As we write this, Dr Spruyt is in Patna, at the prestigious Indira Gandhi Institute of Medical Sciences (IGIMS), where a joint Pallium India-IGIMS palliative care project took off in 2009.
While addressing a lecture at a Continuing Medical Education (CME) programme on “Pain and Palliative Care”, jointly organised by the Dept. of Anaesthesiology and Regional Cancer Centre (RCC), IGIMS, on 31-07-2010, she stressed how imperative it was to provide emotional support to the terminally ill patients of cancer and other fatal diseases, and their family members, in addition to pain management, so that the quality of life of the last days of such patients could improve.

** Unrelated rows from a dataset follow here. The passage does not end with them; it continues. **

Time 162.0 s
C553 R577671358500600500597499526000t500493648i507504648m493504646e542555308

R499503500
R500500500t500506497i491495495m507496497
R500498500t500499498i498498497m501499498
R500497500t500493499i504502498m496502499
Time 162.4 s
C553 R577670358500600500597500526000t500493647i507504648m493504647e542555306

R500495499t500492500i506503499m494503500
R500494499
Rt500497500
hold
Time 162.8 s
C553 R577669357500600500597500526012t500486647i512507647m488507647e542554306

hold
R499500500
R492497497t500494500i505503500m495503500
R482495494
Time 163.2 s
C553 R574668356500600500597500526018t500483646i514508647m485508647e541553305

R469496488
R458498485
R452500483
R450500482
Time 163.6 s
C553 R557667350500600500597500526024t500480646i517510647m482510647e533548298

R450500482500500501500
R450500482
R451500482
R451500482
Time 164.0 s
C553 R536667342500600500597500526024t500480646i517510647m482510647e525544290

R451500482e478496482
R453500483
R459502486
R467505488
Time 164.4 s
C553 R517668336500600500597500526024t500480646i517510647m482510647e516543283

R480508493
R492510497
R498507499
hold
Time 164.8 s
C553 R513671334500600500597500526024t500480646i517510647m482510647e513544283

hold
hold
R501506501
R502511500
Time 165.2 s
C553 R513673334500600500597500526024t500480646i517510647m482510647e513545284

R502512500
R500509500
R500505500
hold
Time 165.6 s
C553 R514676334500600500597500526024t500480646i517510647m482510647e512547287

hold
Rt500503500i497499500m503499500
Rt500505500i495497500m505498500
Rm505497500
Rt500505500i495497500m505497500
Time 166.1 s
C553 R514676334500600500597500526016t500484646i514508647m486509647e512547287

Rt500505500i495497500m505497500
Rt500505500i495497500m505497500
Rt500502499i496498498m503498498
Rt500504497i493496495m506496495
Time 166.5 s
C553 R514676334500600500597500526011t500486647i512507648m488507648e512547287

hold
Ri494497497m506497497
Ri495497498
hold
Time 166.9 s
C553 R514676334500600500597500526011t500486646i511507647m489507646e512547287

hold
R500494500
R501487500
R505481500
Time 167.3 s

Dr Spruyt has been working with the palliative care team at IGIMS from July 26 for a week. Addressing doctors, nurses, para-medical, staffs and representatives of NGOs, she emphasized the importance of management of cancer patients which also includes all aspects of communication with the patients and the significant role of family members, society and NGOs in alleviating the patient’s suffering. She also threw light on how to deal with the family members after the death of their relatives.
Dr Arun Kumar,Director, IGIMS; Dr R R Prasad, Head, RCC ;Dr Sukumar Jha, HoD, General Surgery, IGIMS,and anaesthesiologists Dr Ajit Gupta and Dr K H Raghvendra also addressed the CME.